Dine Brands Global Inc. reported better-than-expected first quarter adjusted earnings of $1.11 a share, the Glendale-based company announced Wednesday.

Analysts had predicted earnings of $1.09 a share, according to Thomson Financial. Earnings per share were down 13 percent from $1.28 for the first quarter of last year, however, which the company attributed primarily to a $13.5 million increase in advertising spending. Revenue for the quarter totaled $188 million, a decline of 1.7 percent compared to the same quarter a year ago.

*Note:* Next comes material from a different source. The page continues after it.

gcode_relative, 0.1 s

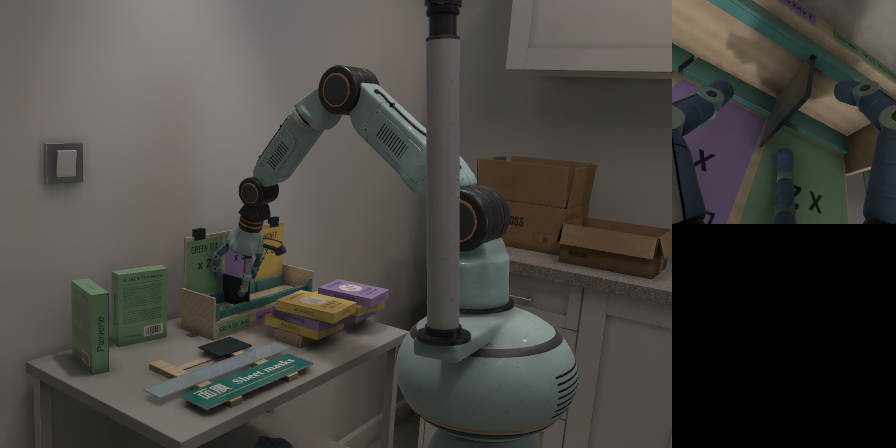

Encouragingly for the company, same-restaurant sales at each of its two restaurant chains, Applebee’s Grill and Bar and IHOP, increased by 3 percent and 1 percent respectively during the quarter.

In February, Dine Brands changed its name from Dine Equity and announced a comprehensive plan to return to growth after two years of declining revenues. The plan included investments in advertising, store remodels, new technology and data analysis to better understand consumers.

Wall Street has taken notice of the company’s new direction. Share of Dine Brands have risen more than 40 percent since the announcement of the plan in February.

“We are leveraging the benefit of our asset-lite business model to invest in the growth of our brands and build on recent momentum,” Chief Executive Steve Joyce said in a statement.

Shares of Dine Brands (DIN) fell 89 cents, or about 1 percent, to close at $78.73 Wednesday on the New York Stock Exchange.